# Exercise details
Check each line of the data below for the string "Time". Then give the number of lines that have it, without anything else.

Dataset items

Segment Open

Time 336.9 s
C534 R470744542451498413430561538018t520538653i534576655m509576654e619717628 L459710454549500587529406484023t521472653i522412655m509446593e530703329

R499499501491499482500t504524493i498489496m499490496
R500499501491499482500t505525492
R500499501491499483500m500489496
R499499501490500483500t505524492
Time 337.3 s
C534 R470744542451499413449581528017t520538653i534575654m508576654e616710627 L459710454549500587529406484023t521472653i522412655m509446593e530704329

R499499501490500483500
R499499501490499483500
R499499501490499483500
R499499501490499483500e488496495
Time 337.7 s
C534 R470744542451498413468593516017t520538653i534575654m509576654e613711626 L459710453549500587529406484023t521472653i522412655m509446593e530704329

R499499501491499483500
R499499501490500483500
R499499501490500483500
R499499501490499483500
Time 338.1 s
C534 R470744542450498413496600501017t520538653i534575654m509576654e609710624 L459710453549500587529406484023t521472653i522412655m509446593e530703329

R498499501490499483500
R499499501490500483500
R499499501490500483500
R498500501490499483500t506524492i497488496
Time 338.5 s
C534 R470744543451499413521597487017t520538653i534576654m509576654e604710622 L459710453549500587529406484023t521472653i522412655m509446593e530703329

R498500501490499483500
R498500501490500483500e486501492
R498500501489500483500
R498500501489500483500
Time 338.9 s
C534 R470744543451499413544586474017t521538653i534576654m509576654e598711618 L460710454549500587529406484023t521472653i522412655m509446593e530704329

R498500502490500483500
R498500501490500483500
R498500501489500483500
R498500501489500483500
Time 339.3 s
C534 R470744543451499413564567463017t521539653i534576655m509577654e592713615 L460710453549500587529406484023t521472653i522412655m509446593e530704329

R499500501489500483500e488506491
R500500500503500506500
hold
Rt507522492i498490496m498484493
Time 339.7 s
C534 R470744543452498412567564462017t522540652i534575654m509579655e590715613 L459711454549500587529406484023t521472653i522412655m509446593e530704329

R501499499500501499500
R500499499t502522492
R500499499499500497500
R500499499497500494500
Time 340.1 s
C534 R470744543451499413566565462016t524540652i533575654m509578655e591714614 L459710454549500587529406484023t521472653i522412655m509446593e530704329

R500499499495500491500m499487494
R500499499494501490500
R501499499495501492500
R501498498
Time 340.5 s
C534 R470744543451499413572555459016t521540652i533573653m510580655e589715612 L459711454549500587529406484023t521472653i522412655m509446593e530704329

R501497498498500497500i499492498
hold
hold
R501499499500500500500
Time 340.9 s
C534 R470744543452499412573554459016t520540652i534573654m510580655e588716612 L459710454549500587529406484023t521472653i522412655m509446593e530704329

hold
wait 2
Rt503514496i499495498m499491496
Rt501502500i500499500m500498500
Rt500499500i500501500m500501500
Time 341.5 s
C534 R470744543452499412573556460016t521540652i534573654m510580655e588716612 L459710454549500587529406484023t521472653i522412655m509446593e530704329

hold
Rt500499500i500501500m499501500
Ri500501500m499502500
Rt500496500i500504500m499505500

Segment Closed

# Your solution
12